Peer review has troubled Harmonia Philosophica for some time now. We live in a society which accepts the mainstream and condemns anything beyond it with a great ease. An idea, no matter how genious or clever, it will never be published on a "high profile" scientific magazine only because... well Because!
As simple as that.
John William Strutt (also know as Baron Rayleigh) made a research related to "science heretics" in the 19th centrury. He was astounded to discover that John James Waterston had sent a paper to the Royal Academy containing a kinetic theory of gases LONG BEFORE Joule, Clausius and Maxwell... The paper was never published. The two referees who read it found it incompehensible and "difficult to accept as a valid theory". (source: "Αλλοπαρμένες μεγαλοφυΐες", εκδόσεις Τραυλός, σ. 178 - Greek version of "Il Genio Incompreso", Federico Di Trocchio) Well, we know now that they were wrong. But the author was destroyed by that rejection back then. And not only that: because he did not have a copy of the article and because the rejected paper was never sent back to him, he was also unable to send it for publishing elsewhere!
One could say that: OK, science has lost some years of progress.
The theory was discovered after all.
But this is not the real problem you see. The real problem is that "cranks" like Waterston can really make a difference in the "cold bored scientific community" which only cares for the verification of what is "known" at the time. Geniouses are always a type of "crank". Maybe this is why Einstein supported Velikovsky who despite him being a bit... "weird" did make some astounding predictions regarding magnetic fields in the Universe and the role of planet/asteroid collisions in the cosmos (see Cosmos Without Gravitation, Worlds in Collision).
Too much for you? Well, maybe then we think of "Dark Energy" and "Dark Matter". Would that be... "better" and more... "scientific" ?!? Why? Just because the "Community" told you so?
The next time you hear about a "crazy" man speculating some "weird" theory just think: is this theory rejected based on evidence and the proper reasons? Or just based on the authenticity of someone else?
You would be surprised on how many times the answer is the latter...
Newton himself thought his idea of an invisible force field which expanded throughout the whole Universe and was the cause for an instantaneous force, was "so great an absurdity that, I believe, no man who has in philosophic matters a competent faculty of thinking could ever fall into it". (see The Construction of Modern Science: Mechanisms and Mechanics, by Richard S. Westfall. Cambridge University Press. 1978) And who can really say that the theory which discarded Newton's gravity was "logical"? How logical is thinking of the Theory of Realativity? And how logical are the conclusions of the other theory of the time, Quantum Mechanics?!? How "scientific" is to think of things being two opposites at the same time?
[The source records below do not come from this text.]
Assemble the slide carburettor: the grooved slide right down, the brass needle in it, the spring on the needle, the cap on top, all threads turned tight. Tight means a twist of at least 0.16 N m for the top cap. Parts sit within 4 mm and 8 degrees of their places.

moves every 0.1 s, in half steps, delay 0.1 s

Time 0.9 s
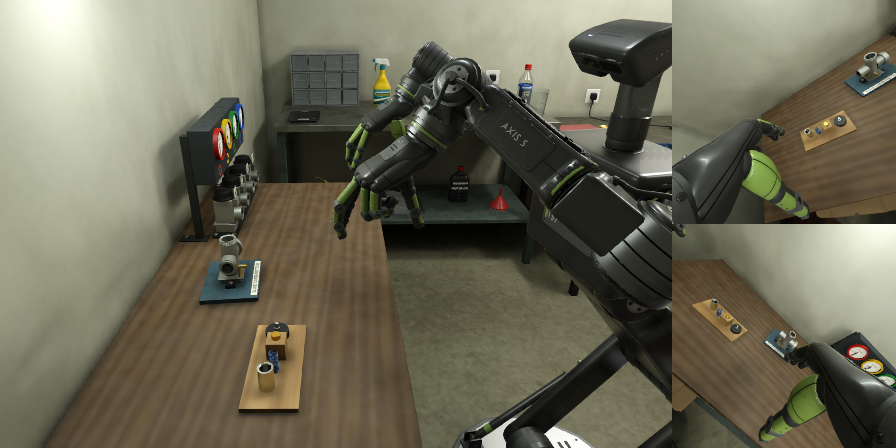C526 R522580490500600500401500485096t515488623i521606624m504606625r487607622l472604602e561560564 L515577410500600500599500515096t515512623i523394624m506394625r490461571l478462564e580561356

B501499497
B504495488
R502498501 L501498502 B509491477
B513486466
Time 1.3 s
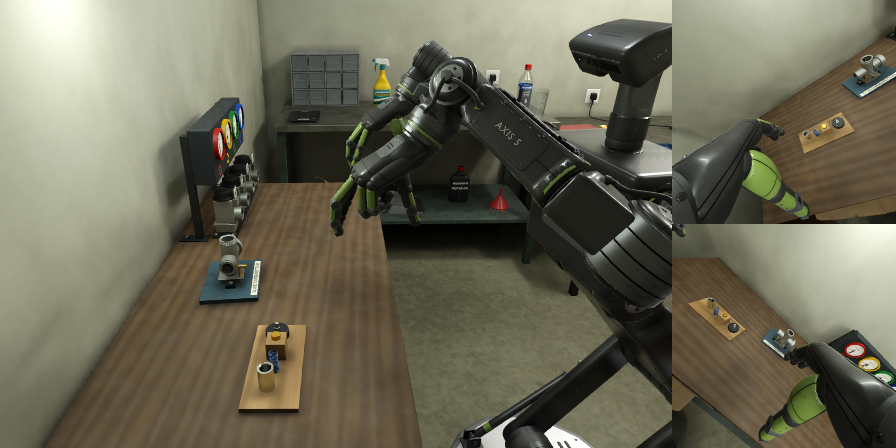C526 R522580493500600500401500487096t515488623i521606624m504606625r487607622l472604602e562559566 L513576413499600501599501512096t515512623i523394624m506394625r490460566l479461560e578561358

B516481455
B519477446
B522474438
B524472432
After all, it was Niels Bohr who said "We are all agreed that your theory is crazy. The question that divides us is whether it is crazy enough to have a chance of being correct"...
PS. Douglas P. Peters and Stephen J. Ceci once conducted an interesting experiment: they took 12 scientific papers which were already published in known scientific magazines, re-typed them and changed the names of the scientists with other unknown ones. They then sent the same articles for publication to the same magazines. The result? Only in two cases did the editors realize that these articles were already published. In all other cases, the articles were rejected due to "serious methodological errors" they contained... Speaks for it self...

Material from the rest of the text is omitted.